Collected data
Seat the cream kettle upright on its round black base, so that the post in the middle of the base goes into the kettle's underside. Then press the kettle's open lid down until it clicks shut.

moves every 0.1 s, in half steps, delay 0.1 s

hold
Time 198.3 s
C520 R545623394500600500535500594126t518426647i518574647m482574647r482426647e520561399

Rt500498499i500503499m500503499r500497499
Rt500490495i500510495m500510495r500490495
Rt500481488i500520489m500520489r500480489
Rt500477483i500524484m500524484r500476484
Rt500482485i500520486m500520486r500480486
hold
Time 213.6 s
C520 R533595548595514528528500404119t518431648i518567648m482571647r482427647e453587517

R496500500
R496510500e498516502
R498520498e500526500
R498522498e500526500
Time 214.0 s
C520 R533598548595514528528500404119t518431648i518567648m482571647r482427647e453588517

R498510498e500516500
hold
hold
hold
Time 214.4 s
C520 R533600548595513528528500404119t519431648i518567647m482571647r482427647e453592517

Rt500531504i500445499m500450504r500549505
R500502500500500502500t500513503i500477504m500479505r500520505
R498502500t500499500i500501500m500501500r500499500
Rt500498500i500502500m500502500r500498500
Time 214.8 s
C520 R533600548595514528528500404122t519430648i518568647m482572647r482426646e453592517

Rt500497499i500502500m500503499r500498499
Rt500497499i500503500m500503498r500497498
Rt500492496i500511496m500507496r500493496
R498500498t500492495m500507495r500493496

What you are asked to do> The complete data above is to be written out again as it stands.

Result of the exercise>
Seat the cream kettle upright on its round black base, so that the post in the middle of the base goes into the kettle's underside. Then press the kettle's open lid down until it clicks shut.

moves every 0.1 s, in half steps, delay 0.1 s

hold
Time 198.3 s
C520 R545623394500600500535500594126t518426647i518574647m482574647r482426647e520561399

Rt500498499i500503499m500503499r500497499
Rt500490495i500510495m500510495r500490495
Rt500481488i500520489m500520489r500480489
Rt500477483i500524484m500524484r500476484
Rt500482485i500520486m500520486r500480486
hold
Time 213.6 s
C520 R533595548595514528528500404119t518431648i518567648m482571647r482427647e453587517

R496500500
R496510500e498516502
R498520498e500526500
R498522498e500526500
Time 214.0 s
C520 R533598548595514528528500404119t518431648i518567648m482571647r482427647e453588517

R498510498e500516500
hold
hold
hold
Time 214.4 s
C520 R533600548595513528528500404119t519431648i518567647m482571647r482427647e453592517

Rt500531504i500445499m500450504r500549505
R500502500500500502500t500513503i500477504m500479505r500520505
R498502500t500499500i500501500m500501500r500499500
Rt500498500i500502500m500502500r500498500
Time 214.8 s
C520 R533600548595514528528500404122t519430648i518568647m482572647r482426646e453592517

Rt500497499i500502500m500503499r500498499
Rt500497499i500503500m500503498r500497498
Rt500492496i500511496m500507496r500493496
R498500498t500492495m500507495r500493496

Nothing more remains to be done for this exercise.